Taxes and royalties that would strip away all profit for BP and other oil companies further hurt chances of production, he said.
''This is not a debate about subsidy,'' Browne said. ''We are not asking for any subsidy. We do not want corporate welfare.''
Rather, he suggested incentives and ''setting taxes in such a way that all projects with intrinsic economic merit can proceed.''
Browne made his comments at a breakfast sponsored by the Resource Development Council for Alaska, the Alaska Support Industry Alliance and the Anchorage Chamber of Commerce.
''Alaska is now a mature and much smaller oil province,'' he said, noting that oil production today is half what it was in 1988. To compensate, London-based BP has cut its Anchorage work force by 20 percent and contractors by 75 percent, he said.

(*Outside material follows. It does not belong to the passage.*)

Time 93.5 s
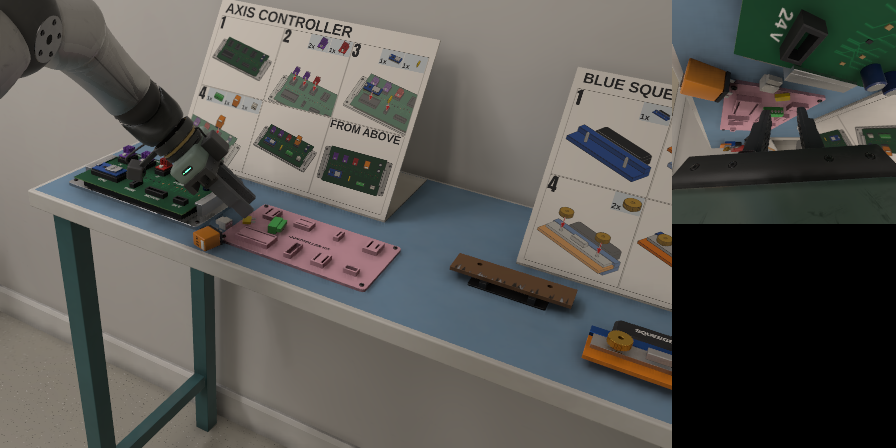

Operating costs per barrel of oil in Alaska are 20 percent higher than BP's worldwide average, and pipeline and shipping costs are four times the average, Browne said. That's the effect of moving much less oil that the trans-Alaska pipeline and North Slope production equipment were designed to handle, he said.
Still, BP plans to invest more than half a billion dollars in Alaska this year and in each of the next few years, Browne said.
After the speech, Browne dismissed speculation that BP is thinking about leaving Alaska, the Anchorage Daily News reported.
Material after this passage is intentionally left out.